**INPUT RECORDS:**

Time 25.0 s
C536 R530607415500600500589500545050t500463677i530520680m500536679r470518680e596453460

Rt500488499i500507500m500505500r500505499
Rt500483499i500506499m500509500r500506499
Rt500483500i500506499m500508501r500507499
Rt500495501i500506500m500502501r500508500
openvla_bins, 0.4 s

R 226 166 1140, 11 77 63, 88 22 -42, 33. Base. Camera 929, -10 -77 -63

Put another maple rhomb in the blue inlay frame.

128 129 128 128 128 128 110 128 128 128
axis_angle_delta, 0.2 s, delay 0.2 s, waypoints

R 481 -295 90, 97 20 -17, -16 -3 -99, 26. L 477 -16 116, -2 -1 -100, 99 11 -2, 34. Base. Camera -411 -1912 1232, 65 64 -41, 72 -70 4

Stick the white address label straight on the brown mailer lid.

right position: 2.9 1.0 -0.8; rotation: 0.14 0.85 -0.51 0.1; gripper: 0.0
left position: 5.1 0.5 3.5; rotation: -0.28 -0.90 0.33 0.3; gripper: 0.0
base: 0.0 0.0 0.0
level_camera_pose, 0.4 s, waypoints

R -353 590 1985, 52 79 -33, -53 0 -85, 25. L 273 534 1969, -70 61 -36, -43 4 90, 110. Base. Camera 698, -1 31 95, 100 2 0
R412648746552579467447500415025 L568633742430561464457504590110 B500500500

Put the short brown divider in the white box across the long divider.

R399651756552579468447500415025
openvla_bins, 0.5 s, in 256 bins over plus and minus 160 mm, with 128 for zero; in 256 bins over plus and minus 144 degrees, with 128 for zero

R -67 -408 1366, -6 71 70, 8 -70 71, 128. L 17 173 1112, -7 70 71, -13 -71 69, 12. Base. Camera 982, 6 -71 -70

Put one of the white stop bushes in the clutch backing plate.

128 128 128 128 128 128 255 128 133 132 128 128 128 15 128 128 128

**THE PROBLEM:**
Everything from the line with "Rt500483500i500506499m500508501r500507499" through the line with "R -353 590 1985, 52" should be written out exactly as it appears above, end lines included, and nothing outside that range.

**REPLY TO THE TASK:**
Rt500483500i500506499m500508501r500507499
Rt500495501i500506500m500502501r500508500
openvla_bins, 0.4 s

R 226 166 1140, 11 77 63, 88 22 -42, 33. Base. Camera 929, -10 -77 -63

Put another maple rhomb in the blue inlay frame.

128 129 128 128 128 128 110 128 128 128
axis_angle_delta, 0.2 s, delay 0.2 s, waypoints

R 481 -295 90, 97 20 -17, -16 -3 -99, 26. L 477 -16 116, -2 -1 -100, 99 11 -2, 34. Base. Camera -411 -1912 1232, 65 64 -41, 72 -70 4

Stick the white address label straight on the brown mailer lid.

right position: 2.9 1.0 -0.8; rotation: 0.14 0.85 -0.51 0.1; gripper: 0.0
left position: 5.1 0.5 3.5; rotation: -0.28 -0.90 0.33 0.3; gripper: 0.0
base: 0.0 0.0 0.0
level_camera_pose, 0.4 s, waypoints

R -353 590 1985, 52 79 -33, -53 0 -85, 25. L 273 534 1969, -70 61 -36, -43 4 90, 110. Base. Camera 698, -1 31 95, 100 2 0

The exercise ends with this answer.